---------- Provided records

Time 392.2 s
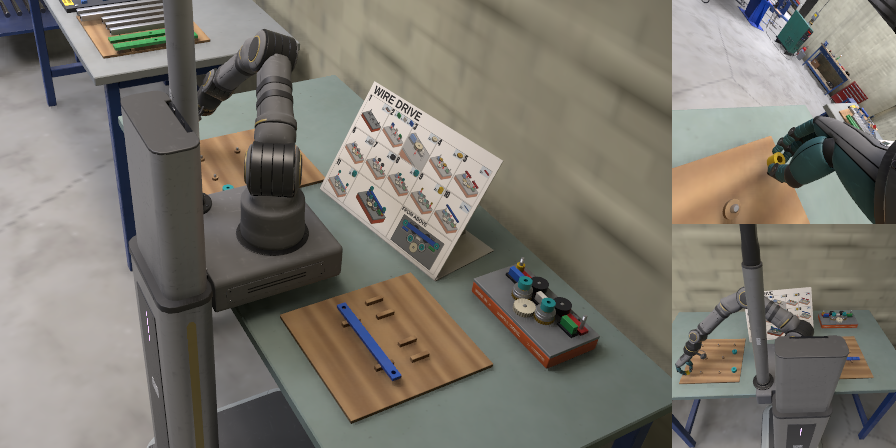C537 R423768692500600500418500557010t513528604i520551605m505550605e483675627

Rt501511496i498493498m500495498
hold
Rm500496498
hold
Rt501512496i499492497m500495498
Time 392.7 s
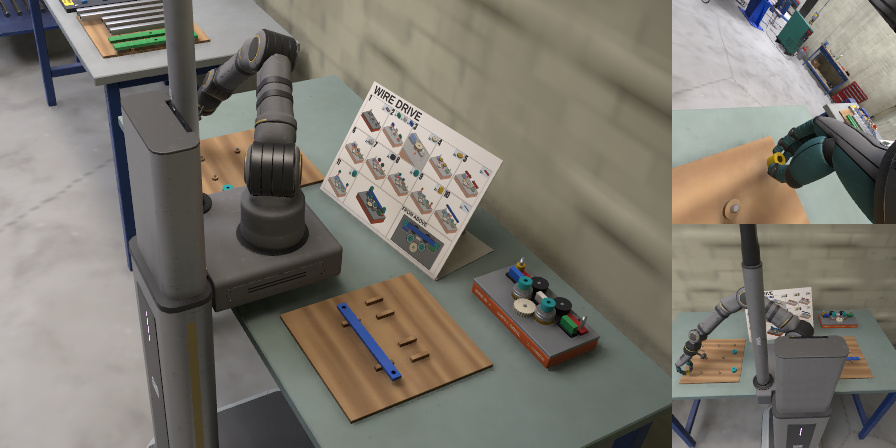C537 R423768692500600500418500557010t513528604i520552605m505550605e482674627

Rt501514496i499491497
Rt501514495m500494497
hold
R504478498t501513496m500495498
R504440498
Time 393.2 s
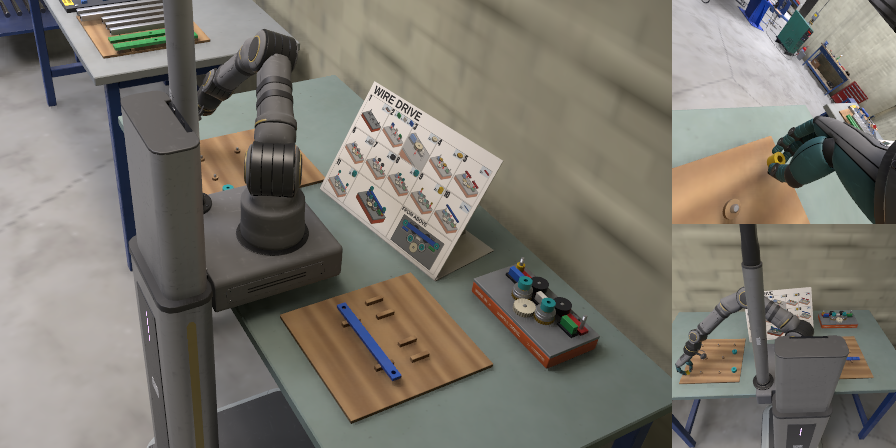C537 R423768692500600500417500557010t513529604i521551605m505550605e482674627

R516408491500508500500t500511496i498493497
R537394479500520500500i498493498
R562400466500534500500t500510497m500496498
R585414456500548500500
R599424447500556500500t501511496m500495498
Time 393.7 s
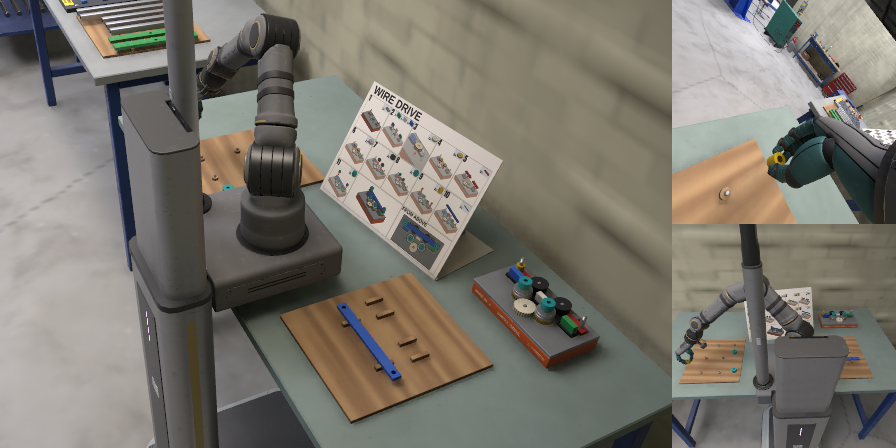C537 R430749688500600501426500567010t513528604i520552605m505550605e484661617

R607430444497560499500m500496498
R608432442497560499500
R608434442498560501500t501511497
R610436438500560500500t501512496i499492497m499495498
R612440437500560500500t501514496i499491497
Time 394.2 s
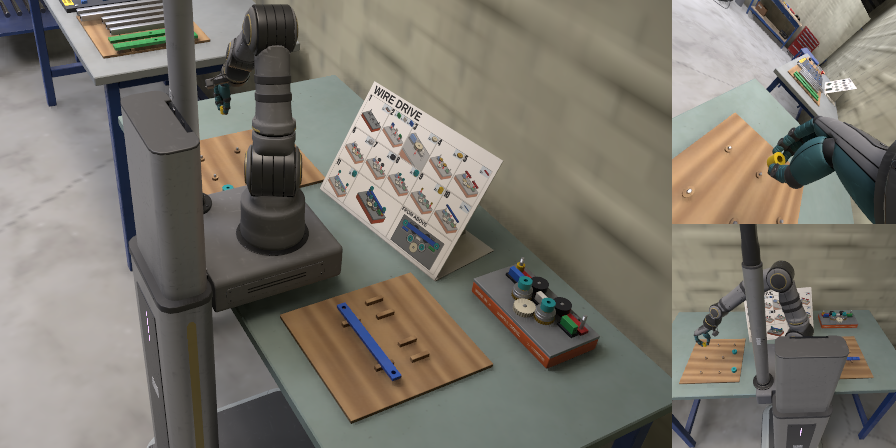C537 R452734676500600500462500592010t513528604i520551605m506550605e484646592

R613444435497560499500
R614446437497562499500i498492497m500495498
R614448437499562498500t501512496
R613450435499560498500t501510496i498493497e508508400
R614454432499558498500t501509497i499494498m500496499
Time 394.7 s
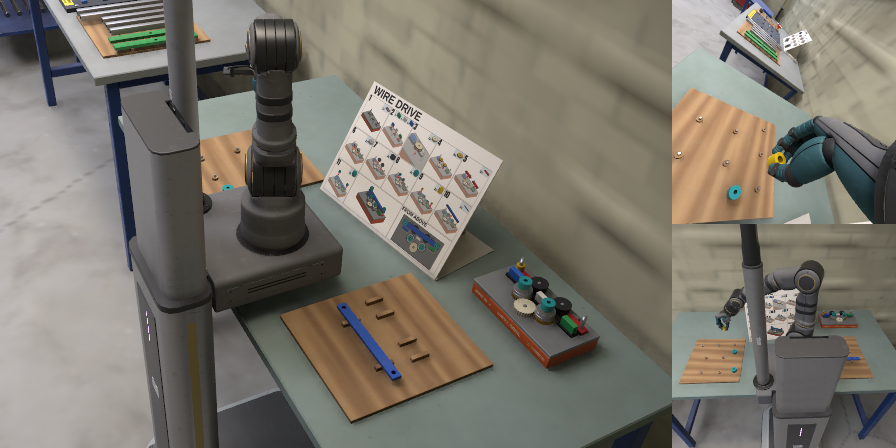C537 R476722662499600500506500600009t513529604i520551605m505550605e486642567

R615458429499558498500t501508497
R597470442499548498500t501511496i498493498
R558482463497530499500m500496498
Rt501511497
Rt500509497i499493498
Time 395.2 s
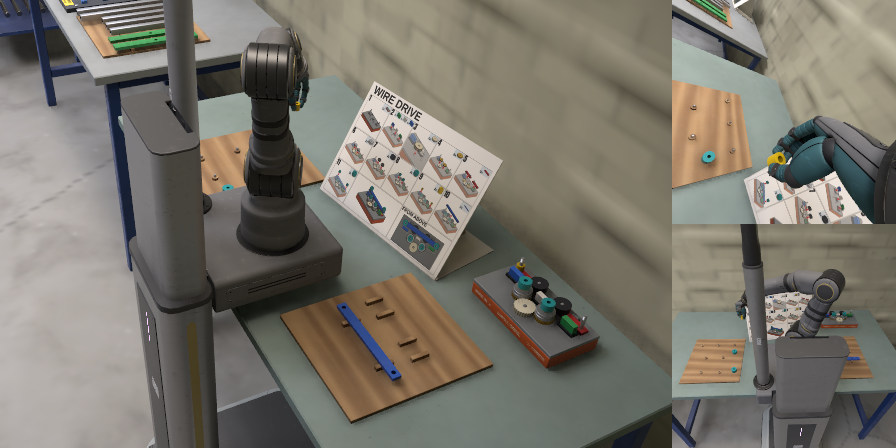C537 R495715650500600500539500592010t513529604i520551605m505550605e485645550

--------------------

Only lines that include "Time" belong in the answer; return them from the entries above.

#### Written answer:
Time 392.2 s
Time 392.7 s
Time 393.2 s
Time 393.7 s
Time 394.2 s
Time 394.7 s
Time 395.2 s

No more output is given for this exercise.